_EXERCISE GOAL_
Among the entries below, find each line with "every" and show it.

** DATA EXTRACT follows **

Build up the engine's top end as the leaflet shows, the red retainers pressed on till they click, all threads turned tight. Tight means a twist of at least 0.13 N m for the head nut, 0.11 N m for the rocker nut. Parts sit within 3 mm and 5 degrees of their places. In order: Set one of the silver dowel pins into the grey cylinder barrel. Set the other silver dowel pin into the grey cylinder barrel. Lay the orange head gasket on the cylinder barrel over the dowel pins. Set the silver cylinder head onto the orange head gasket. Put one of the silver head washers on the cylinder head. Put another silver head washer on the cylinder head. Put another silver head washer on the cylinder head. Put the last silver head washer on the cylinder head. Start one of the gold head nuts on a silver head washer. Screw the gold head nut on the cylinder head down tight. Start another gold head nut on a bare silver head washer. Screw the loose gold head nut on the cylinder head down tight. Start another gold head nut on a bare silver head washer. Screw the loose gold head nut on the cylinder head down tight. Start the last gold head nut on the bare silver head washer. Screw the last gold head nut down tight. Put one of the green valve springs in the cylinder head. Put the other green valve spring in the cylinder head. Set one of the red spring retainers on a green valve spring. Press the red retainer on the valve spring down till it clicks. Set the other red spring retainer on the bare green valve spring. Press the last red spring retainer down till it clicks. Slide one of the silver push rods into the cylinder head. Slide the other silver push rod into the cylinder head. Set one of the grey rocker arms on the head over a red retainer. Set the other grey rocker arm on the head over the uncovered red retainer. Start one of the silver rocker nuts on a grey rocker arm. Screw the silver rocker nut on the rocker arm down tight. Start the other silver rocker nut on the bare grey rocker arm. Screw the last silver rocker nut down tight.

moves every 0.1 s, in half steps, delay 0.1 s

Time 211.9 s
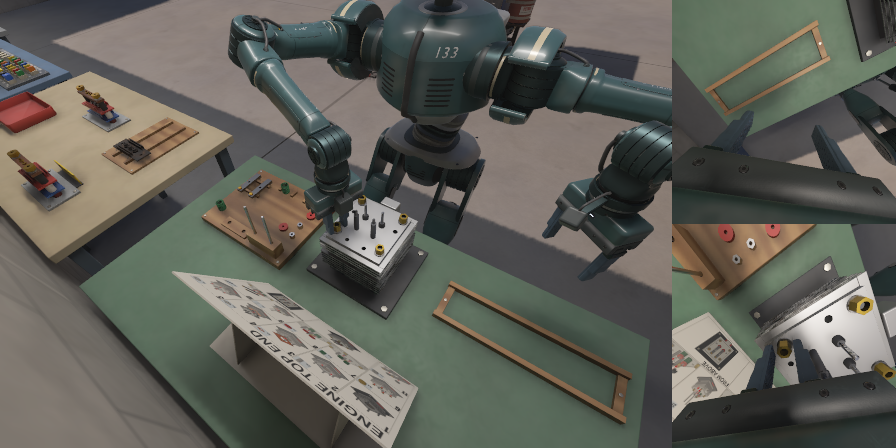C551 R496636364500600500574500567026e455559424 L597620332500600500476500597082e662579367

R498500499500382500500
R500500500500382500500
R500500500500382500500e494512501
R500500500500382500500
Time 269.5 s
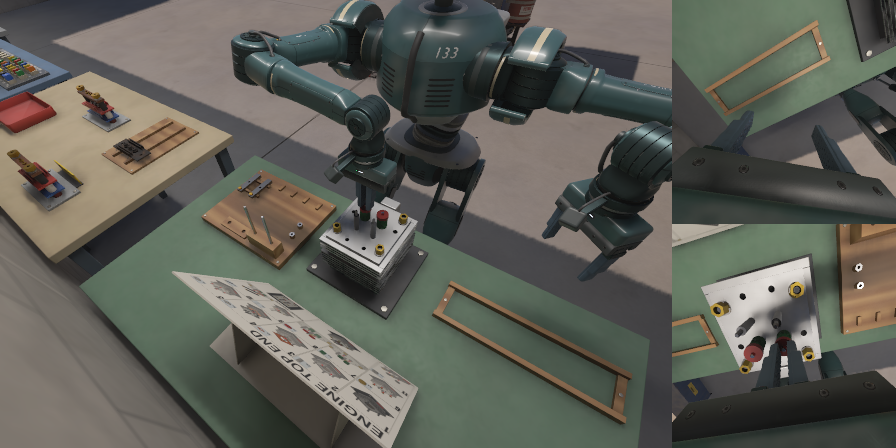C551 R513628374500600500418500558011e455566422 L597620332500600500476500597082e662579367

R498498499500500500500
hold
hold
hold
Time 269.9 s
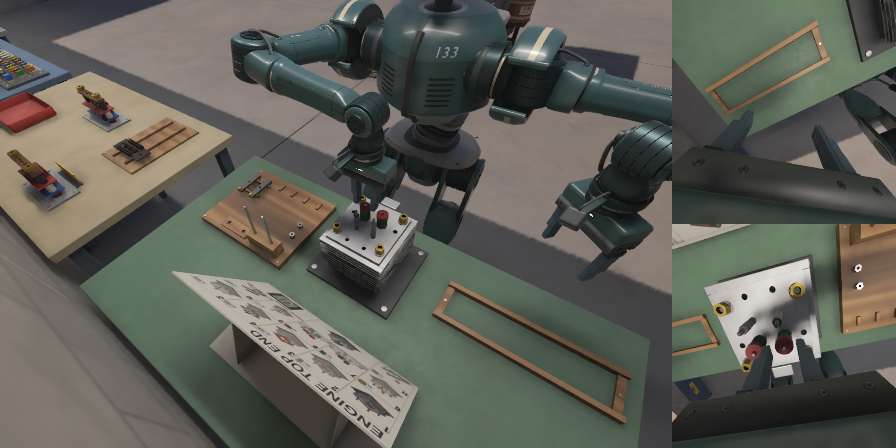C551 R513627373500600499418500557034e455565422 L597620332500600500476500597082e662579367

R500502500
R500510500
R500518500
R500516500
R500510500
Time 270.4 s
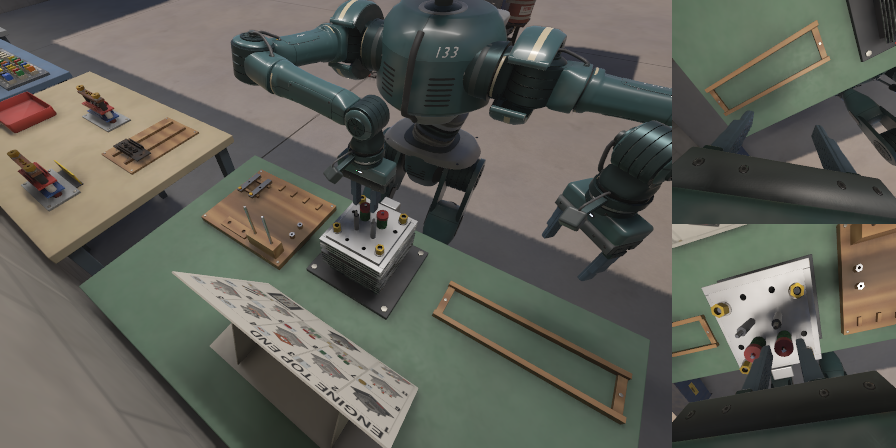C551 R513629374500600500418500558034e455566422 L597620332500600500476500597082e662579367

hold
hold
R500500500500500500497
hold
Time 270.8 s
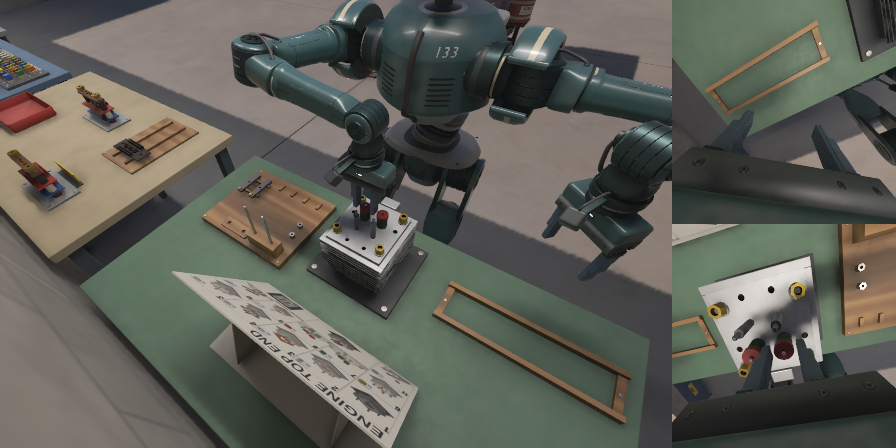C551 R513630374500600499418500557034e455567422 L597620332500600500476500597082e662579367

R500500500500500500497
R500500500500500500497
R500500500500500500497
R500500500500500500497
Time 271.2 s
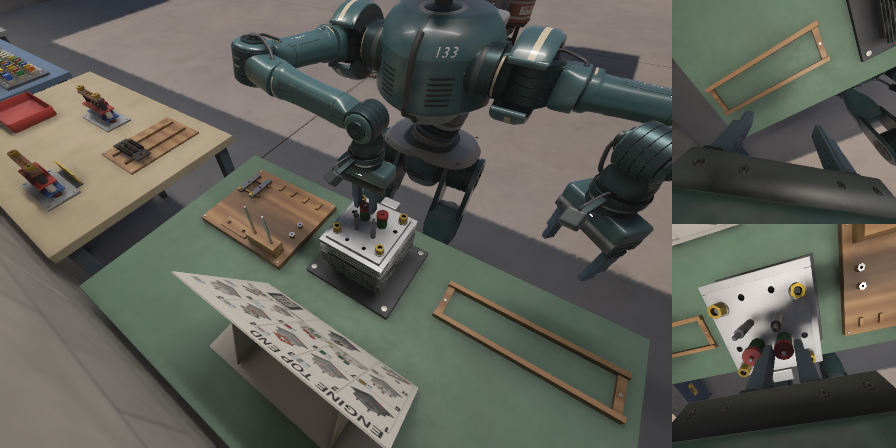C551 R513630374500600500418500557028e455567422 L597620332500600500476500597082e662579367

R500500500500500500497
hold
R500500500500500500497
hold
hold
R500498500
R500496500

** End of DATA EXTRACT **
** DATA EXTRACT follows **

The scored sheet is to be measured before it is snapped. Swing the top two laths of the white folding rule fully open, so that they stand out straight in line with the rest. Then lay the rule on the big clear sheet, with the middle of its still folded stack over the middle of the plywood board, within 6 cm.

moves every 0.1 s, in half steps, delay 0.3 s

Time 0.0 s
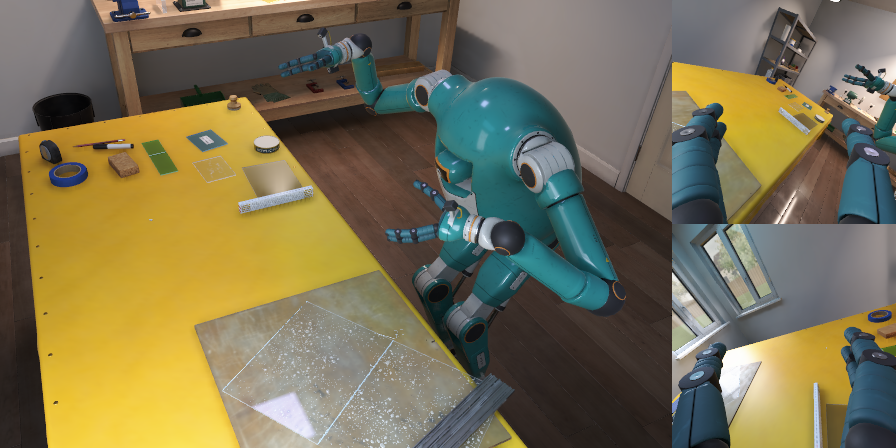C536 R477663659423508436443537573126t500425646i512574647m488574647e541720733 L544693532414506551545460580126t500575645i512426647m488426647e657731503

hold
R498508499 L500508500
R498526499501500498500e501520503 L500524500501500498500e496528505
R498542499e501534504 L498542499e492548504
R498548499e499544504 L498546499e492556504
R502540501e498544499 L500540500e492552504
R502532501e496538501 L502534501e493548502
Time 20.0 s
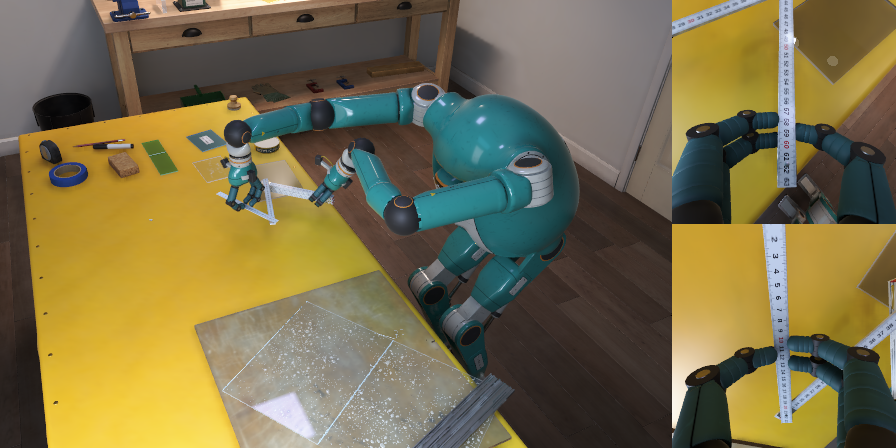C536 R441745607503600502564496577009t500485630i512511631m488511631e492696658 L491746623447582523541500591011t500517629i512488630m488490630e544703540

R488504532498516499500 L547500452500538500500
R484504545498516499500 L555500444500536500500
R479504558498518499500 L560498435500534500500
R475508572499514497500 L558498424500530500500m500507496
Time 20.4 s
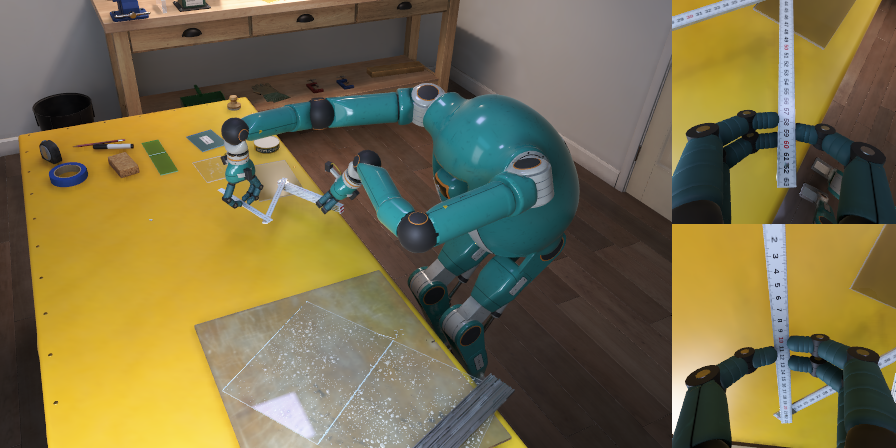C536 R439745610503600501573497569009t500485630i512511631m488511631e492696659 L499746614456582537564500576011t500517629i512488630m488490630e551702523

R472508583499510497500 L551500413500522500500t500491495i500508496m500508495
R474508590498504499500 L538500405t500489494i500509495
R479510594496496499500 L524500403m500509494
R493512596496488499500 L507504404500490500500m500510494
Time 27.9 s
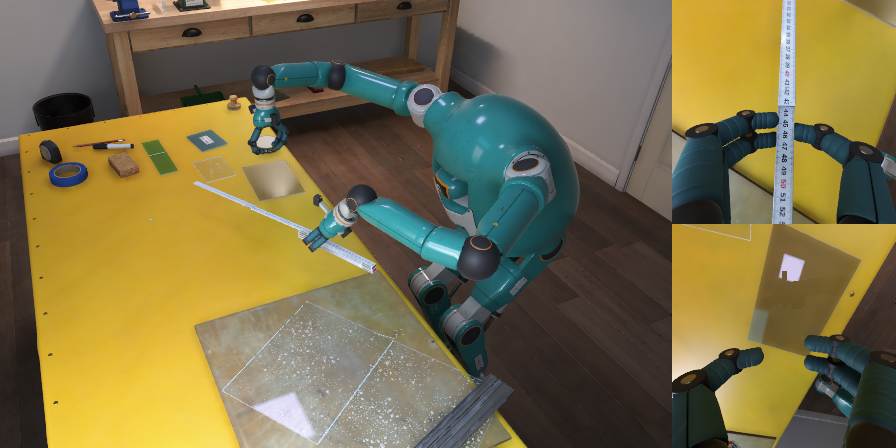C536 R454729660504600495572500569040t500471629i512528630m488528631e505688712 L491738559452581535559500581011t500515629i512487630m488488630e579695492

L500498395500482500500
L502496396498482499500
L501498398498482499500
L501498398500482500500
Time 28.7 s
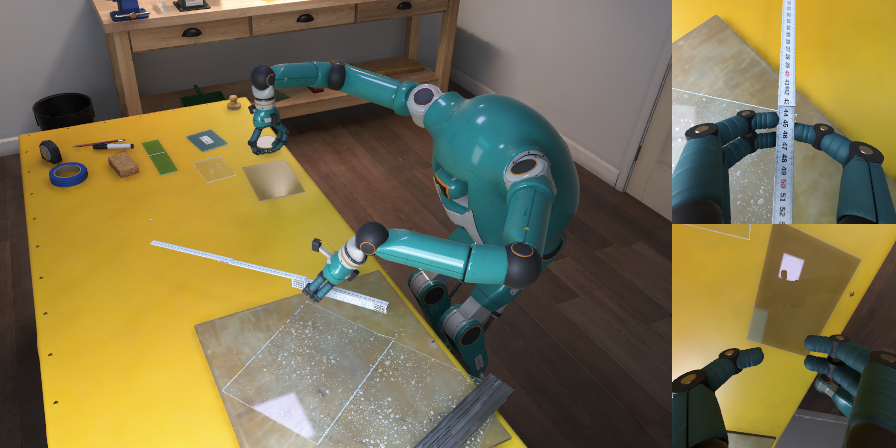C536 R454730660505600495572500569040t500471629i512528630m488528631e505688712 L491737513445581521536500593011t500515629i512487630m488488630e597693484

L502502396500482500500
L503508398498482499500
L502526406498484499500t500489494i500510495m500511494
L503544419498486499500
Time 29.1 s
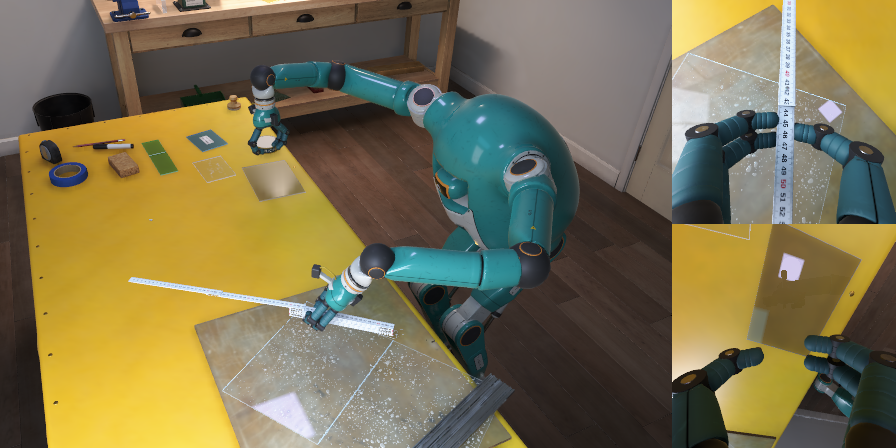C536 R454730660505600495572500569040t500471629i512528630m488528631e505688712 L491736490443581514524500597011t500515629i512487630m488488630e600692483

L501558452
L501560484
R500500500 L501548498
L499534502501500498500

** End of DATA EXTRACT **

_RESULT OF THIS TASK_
moves every 0.1 s, in half steps, delay 0.1 s
moves every 0.1 s, in half steps, delay 0.3 s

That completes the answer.